Inoltre ha spiegato di non essersi mai scusato personalmente con Lewinsky: «No, non l’ho fatto. Non le ho mai più parlato direttamente. Ma ho detto pubblicamente in più di un’occasione che mi dispiaceva, le mie scuse sono state pubbliche».
Le sue scuse «ufficiali», ricordiamo, furono nel discorso durante la National Prayer Breakfast del 1998, poi passata alla storia: «Non penso che ci sia un modo piacevole per dire che ho peccato», disse il presidente, «È importante per me che ogni persona che sia stata ferita sappia che il dolore che provo è sincero: prima, e più importante di tutti, la mia famiglia; poi i miei amici, il mio staff, i membri del mio gabinetto, Monica Lewinsky e la sua famiglia, e il popolo americano. Ho chiesto il perdono di tutti loro».
Ma, a quanto pare, non alzò mai la cornetta. E scusarsi in un contesto pubblico, hanno fatto notare molti osservatori americani in queste ore, «non è la stessa cosa che chiedere a Lewinsky personalmente scusa».
Clinton poche ore dopo, mentre la polemica si faceva sempre più aspra, ha voluto precisare le sue posizioni: «Prima cosa, non ho mai detto che non mi sono mai scusato per quello che mi ha causato tutti i problemi di 20 anni fa.
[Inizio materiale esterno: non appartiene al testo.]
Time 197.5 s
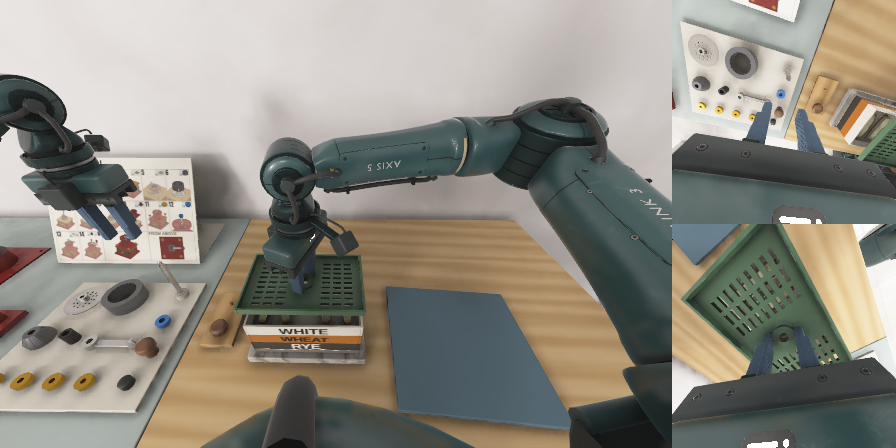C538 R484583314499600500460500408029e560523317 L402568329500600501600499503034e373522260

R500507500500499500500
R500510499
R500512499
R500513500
L’ho fatto, mi sono scusato con la mia famiglia, con Monica Lewinsky e la sua famiglia e con il popolo americano», ha dichiarato durante un incontro a New York, «E la seconda cosa è che sostengo il movimento #MeToo e penso di avere sempre cercato di sostenerlo nelle decisioni e nelle politiche che ho portato avanti».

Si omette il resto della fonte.